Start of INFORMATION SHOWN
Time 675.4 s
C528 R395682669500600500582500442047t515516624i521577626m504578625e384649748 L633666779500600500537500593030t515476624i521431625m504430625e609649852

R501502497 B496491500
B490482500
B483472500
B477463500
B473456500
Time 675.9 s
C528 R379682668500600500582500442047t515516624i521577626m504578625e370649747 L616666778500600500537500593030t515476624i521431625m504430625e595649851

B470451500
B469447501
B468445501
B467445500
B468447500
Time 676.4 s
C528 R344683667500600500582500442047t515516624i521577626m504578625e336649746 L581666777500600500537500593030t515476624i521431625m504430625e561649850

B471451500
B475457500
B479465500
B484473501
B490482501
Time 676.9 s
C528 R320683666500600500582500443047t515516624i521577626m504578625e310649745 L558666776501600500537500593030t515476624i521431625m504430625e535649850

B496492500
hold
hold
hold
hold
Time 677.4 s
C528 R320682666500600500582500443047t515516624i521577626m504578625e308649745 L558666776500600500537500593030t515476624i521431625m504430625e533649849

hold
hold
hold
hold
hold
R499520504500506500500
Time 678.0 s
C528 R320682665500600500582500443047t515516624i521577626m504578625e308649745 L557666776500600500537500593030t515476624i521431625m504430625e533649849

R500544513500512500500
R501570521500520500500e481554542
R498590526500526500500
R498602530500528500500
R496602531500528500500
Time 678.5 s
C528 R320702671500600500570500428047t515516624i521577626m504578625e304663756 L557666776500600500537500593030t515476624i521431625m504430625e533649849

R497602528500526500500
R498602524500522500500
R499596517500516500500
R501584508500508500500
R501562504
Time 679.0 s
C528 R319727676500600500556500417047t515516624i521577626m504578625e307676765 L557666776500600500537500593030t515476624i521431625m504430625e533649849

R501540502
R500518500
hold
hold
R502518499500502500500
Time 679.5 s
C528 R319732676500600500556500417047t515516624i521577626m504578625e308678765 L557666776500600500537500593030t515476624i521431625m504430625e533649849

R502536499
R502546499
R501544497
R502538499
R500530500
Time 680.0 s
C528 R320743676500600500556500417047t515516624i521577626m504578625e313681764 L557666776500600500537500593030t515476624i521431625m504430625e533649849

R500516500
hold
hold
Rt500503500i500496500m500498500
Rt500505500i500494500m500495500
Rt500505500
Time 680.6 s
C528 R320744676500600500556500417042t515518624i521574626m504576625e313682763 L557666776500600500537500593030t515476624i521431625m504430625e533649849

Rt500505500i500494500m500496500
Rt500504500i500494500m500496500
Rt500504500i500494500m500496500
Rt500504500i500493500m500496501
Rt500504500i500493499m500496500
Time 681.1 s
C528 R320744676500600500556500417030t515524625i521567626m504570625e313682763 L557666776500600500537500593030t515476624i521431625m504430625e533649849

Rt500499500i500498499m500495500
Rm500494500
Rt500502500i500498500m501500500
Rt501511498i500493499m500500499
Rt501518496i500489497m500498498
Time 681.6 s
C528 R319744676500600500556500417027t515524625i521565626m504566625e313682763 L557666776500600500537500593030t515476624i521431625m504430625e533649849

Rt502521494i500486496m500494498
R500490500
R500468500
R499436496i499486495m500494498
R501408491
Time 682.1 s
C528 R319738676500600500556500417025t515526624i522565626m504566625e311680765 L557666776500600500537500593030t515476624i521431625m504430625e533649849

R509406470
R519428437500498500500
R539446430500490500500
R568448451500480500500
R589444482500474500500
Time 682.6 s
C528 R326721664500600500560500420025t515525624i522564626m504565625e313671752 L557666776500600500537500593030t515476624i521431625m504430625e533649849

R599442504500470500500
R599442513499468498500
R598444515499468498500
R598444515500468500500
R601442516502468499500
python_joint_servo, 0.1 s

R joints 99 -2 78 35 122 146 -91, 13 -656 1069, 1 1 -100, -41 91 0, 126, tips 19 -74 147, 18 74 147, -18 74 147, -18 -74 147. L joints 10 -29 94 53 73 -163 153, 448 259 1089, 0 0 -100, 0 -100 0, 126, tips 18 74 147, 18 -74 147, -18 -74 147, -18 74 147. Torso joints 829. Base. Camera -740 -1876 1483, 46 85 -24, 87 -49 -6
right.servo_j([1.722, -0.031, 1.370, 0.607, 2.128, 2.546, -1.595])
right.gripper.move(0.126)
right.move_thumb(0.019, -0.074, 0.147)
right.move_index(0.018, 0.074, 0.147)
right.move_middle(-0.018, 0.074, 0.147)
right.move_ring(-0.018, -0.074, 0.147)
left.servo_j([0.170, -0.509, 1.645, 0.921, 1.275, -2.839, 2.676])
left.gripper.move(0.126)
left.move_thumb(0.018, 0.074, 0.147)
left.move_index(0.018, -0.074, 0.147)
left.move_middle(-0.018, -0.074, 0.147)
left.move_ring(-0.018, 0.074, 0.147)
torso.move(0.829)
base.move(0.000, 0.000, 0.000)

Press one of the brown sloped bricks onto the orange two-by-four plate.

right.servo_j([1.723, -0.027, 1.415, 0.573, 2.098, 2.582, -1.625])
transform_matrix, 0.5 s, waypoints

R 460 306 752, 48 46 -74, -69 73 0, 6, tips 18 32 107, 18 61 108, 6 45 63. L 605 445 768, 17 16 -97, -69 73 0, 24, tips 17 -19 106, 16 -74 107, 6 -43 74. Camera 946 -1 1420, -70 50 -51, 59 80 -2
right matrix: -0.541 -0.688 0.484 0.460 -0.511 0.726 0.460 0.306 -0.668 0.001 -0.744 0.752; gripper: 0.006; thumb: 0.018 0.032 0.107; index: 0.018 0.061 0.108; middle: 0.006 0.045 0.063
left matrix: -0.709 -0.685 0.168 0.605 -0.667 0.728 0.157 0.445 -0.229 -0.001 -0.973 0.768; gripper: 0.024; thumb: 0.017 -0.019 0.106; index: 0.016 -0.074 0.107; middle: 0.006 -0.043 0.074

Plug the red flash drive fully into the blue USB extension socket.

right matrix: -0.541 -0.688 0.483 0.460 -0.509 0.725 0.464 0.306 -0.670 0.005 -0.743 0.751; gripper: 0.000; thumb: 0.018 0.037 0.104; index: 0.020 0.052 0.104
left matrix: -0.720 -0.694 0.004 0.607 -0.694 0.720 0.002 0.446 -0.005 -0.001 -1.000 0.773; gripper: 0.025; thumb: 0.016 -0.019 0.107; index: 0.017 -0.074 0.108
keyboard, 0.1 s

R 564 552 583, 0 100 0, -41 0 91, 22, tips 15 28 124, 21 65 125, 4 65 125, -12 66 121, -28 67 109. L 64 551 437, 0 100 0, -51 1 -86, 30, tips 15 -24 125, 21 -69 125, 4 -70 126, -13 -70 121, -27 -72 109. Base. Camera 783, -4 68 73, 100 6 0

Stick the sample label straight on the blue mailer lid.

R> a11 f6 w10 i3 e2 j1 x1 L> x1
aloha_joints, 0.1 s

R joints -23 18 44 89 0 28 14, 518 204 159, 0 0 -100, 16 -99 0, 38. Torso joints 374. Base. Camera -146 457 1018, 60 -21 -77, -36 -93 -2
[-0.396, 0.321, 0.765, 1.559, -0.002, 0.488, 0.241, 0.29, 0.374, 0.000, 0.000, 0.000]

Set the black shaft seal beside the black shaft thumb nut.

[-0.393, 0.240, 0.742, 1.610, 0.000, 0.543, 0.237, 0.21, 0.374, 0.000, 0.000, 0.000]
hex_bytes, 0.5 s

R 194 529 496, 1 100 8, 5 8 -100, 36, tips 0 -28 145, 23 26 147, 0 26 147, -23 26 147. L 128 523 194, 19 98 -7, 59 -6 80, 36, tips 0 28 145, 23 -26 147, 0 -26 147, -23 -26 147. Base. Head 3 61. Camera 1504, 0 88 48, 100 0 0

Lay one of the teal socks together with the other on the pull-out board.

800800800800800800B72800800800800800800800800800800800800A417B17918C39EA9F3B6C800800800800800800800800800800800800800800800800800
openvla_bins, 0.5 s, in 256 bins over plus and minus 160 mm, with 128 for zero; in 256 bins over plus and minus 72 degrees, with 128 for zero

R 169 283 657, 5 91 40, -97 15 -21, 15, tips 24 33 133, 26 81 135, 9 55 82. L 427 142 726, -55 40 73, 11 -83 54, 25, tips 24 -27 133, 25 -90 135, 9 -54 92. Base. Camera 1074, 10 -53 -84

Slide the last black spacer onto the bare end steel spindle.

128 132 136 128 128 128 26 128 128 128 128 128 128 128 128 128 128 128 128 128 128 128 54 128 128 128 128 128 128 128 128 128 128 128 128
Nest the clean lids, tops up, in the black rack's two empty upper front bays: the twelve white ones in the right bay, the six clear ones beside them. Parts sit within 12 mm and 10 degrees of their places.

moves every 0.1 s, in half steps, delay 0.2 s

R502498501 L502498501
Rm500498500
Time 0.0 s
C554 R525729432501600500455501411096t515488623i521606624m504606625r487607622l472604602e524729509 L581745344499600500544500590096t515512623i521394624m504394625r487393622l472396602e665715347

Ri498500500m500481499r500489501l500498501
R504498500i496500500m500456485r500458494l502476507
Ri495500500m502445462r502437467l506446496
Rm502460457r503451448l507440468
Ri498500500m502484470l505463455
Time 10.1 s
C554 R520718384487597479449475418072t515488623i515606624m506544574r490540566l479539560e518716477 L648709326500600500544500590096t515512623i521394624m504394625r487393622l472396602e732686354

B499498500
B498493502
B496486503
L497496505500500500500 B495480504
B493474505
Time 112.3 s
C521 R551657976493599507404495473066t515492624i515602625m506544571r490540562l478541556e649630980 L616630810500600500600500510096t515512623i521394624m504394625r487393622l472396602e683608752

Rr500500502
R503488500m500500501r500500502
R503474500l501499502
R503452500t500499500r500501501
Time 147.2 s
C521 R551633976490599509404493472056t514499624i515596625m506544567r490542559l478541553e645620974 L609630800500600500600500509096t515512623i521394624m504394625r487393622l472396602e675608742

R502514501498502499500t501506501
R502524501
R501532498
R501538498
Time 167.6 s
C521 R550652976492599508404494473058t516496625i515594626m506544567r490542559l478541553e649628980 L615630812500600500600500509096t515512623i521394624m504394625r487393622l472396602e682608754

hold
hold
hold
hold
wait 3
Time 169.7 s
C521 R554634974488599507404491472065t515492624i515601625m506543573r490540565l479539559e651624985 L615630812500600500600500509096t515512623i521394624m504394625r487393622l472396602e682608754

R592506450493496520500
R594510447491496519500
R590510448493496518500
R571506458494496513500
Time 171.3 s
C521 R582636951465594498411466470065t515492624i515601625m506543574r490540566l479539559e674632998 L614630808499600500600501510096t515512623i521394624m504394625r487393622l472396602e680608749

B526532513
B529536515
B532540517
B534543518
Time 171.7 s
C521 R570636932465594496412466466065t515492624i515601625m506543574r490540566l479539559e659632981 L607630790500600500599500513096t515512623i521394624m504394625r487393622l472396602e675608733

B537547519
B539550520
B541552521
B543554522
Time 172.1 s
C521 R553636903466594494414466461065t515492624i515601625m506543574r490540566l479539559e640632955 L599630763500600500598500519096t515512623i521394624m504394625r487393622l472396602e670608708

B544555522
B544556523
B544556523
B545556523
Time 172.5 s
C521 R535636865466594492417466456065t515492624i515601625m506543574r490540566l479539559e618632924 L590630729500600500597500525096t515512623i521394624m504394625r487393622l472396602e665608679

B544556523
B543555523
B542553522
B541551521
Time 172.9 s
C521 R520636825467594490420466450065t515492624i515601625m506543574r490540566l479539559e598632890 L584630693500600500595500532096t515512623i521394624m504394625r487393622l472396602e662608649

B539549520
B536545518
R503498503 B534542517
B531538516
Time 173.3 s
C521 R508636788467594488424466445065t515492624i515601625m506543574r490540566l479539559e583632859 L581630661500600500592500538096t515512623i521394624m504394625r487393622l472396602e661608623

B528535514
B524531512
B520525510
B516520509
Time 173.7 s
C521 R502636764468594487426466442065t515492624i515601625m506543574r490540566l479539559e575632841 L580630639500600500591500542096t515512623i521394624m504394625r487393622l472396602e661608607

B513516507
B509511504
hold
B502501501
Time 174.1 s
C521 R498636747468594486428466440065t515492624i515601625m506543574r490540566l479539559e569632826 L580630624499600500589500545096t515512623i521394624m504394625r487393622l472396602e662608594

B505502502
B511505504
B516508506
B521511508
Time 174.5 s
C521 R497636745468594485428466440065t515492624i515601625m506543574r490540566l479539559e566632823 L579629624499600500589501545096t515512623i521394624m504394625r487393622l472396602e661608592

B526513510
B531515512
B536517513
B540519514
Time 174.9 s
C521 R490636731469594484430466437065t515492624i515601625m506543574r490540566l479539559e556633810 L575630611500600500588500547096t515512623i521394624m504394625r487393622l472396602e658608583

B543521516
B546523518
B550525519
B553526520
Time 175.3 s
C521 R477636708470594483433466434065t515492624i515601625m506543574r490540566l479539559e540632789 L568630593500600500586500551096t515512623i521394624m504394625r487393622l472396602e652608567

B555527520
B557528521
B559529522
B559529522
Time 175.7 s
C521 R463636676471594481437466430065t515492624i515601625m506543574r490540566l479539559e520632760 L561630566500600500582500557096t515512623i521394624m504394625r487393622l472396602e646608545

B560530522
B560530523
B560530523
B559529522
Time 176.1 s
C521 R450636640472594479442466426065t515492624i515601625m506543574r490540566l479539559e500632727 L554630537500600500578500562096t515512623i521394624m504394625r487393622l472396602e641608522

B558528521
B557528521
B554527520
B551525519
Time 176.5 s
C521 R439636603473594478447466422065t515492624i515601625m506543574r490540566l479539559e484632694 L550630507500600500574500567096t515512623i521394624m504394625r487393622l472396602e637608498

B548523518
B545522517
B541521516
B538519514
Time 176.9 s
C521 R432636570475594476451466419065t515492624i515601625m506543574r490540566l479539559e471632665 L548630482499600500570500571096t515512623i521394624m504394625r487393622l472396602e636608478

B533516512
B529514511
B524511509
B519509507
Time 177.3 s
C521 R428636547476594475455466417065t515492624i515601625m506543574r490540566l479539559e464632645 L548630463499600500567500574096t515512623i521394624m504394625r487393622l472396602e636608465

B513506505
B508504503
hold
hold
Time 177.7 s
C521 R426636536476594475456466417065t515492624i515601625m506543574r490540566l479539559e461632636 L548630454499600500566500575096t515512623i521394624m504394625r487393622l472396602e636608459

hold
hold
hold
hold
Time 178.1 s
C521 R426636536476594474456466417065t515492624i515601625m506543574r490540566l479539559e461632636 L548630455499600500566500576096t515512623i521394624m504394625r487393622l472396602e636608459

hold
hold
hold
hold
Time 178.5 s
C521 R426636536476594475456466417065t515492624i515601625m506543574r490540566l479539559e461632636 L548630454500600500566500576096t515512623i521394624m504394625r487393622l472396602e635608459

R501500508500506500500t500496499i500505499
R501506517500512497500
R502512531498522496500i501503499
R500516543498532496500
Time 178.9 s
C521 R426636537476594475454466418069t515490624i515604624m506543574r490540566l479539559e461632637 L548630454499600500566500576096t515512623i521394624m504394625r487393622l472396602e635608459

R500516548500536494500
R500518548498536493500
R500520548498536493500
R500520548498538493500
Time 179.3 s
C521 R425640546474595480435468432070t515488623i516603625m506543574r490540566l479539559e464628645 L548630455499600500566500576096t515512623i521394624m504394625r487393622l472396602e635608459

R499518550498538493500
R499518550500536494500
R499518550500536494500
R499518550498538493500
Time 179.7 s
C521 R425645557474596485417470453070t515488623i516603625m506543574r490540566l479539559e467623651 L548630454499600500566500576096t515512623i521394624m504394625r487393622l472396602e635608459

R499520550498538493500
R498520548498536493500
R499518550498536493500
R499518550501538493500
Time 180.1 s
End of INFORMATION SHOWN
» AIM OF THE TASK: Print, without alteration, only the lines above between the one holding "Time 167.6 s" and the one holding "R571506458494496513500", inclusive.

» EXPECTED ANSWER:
Time 167.6 s
C521 R550652976492599508404494473058t516496625i515594626m506544567r490542559l478541553e649628980 L615630812500600500600500509096t515512623i521394624m504394625r487393622l472396602e682608754

hold
hold
hold
hold
wait 3
Time 169.7 s
C521 R554634974488599507404491472065t515492624i515601625m506543573r490540565l479539559e651624985 L615630812500600500600500509096t515512623i521394624m504394625r487393622l472396602e682608754

R592506450493496520500
R594510447491496519500
R590510448493496518500
R571506458494496513500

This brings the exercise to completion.